I experimented with the notion of being able to generate 3d scans of objects based on their electrical resistance. This came out of the work I did on my water keyboard that was controlled by locating your hand in a trough of water. Aside from being able to simply create a novel 3d imaging system I was more interested in the potential to “perceive” objects based on their electrical characteristics. Heat mapping low resistance parts (even interiors) of a scanned object or naturally distorting the apparent physical shape based on resistance would allow for some artistic renderings at the very least. I liked to think about it as “how would you see this object if you could sense resistance”.

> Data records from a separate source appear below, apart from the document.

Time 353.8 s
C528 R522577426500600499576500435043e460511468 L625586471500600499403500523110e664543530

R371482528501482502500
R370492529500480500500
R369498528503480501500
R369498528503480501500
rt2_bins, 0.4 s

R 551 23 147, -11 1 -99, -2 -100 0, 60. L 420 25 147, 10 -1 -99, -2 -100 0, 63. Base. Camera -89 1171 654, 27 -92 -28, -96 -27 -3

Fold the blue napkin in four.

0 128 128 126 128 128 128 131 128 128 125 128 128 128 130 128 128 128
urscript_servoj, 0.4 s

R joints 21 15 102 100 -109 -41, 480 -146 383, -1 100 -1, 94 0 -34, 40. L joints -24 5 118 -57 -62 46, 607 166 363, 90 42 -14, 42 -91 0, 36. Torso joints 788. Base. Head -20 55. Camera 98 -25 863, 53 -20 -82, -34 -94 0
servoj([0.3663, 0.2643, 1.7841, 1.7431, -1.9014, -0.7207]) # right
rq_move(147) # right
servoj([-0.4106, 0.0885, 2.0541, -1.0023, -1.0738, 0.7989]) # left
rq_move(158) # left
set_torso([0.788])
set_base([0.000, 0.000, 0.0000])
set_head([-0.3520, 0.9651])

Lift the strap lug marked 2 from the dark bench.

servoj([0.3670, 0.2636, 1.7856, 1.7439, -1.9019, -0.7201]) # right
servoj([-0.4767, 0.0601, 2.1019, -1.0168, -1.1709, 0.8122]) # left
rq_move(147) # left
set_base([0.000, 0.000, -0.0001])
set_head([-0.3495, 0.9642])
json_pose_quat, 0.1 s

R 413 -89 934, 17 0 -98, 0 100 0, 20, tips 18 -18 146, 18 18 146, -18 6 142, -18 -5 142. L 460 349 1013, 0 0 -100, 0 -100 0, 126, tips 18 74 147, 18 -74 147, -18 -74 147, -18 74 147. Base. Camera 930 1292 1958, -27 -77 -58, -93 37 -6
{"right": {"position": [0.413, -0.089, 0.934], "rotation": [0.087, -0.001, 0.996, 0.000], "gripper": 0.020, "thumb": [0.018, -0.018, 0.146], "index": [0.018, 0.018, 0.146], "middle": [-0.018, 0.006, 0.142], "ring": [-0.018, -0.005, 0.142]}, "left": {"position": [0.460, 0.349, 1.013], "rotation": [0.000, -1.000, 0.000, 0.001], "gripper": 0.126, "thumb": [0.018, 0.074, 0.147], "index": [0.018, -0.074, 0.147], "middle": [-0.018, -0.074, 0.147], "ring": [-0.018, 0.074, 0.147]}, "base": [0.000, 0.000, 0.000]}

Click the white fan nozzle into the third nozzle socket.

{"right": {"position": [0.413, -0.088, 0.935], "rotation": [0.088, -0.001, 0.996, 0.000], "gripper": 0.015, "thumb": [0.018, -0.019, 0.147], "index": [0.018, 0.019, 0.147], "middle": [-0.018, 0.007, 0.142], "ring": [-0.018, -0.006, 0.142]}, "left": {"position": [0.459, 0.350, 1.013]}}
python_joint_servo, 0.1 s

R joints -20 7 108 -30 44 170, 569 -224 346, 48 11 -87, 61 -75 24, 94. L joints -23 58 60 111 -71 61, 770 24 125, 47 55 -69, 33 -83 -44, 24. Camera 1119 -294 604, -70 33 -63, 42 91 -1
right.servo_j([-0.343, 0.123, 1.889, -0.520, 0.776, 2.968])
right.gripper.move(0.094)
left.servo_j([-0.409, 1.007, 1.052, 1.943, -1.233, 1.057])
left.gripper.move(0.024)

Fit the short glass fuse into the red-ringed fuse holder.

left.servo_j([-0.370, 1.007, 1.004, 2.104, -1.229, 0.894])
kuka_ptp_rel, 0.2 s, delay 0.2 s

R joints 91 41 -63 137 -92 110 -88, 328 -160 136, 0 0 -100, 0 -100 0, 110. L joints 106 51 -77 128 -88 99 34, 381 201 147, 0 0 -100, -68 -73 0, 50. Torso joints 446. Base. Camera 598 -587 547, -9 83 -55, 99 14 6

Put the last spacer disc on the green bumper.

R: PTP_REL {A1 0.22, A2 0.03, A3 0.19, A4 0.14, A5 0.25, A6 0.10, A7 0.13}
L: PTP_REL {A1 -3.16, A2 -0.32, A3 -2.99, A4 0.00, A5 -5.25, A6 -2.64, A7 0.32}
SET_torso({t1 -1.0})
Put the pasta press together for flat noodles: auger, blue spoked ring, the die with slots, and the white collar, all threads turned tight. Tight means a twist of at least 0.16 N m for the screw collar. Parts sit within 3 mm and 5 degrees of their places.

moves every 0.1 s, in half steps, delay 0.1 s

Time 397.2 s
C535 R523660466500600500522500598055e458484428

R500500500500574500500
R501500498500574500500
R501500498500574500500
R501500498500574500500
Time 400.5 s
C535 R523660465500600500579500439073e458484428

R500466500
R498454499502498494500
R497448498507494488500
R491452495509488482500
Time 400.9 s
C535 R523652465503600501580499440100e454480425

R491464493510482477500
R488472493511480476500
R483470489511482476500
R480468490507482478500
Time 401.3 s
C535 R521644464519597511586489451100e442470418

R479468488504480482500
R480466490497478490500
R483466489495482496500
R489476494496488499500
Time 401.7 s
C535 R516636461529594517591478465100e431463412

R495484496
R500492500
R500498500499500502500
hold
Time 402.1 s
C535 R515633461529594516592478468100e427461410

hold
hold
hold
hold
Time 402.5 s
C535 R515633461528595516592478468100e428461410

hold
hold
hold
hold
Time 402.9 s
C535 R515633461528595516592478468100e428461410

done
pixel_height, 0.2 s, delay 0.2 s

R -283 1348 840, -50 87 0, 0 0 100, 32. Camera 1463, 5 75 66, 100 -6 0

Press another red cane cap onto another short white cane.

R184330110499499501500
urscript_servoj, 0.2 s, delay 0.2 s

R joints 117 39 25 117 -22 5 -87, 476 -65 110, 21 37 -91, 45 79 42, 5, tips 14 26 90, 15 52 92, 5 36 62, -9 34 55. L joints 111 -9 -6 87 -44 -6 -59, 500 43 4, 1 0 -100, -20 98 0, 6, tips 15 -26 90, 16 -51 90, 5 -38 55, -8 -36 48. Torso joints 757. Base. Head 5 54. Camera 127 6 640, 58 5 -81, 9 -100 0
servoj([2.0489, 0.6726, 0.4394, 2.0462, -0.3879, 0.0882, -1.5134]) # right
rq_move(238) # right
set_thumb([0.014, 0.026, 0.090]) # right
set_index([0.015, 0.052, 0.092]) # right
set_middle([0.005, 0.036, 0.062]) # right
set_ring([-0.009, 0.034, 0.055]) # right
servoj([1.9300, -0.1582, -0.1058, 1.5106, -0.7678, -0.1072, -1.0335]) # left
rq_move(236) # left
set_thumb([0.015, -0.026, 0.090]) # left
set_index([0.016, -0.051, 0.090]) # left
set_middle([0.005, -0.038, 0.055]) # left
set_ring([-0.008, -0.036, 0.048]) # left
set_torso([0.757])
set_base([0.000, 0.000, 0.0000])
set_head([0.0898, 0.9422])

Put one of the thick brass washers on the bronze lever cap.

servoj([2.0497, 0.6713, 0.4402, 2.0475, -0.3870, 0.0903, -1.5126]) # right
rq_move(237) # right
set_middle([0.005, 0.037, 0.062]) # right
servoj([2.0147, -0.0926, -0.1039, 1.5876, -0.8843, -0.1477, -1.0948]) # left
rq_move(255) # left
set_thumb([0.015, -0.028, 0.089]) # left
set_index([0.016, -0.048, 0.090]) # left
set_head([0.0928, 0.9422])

A related field of remote sensing in this vein already exists that I was able to reference.
Electrical resistivity tomography – Wikipedia
Electrical resistivity tomography (ERT) or electrical resistivity imaging (ERI) is a geophysical technique for imaging sub-surface structures from electrical resistivity measurements made at the surface, or by electrodes in one or more boreholes. If the electrodes are suspended in the boreholes, deeper sections can be investigated. It is closely related to the medical imaging technique electrical impedance tomography (EIT), and mathematically is the same inverse problem. In contrast to medical EIT however ERT is essentially a direct current method.
Ultimately I produced two versions of the machine. First was a hollow sphere with electrodes placed longitudinally. This sphere was suspended on a servo that rotated around the object being scanned at its center while the whole scanning array was submersed in solution. Results were inconsistent. I attributed this to several factors and ended up building a second device with a more simplistic scanning chamber and controlled array setup so that I could better isolate and resolve the problems. Ultimately this second array also was also too erratic to produce viable results despite heavy experimentation.
I constructed the entire device from milling the graphite electrodes to designing and building the electronics to perform the scan and interface USB with my computer. I also developed the microprocessor code and .NET 3d rendering software to interpret the results and plot them in a 3d space in which you could zoom, rotate and cycle through readings.
Ultimately the resistive effect of the scanned object was so minor as to be effectively masked by the inherent noise and limits of measurement accuracy of the design; in concept this is still a viable scanner but I am disappointed to have come up short on this prototype. I did learn a lot in the process, discovered a model to better describe the nature of how electrical current flows through a liquid, and solved a series of very challenging electronic problems.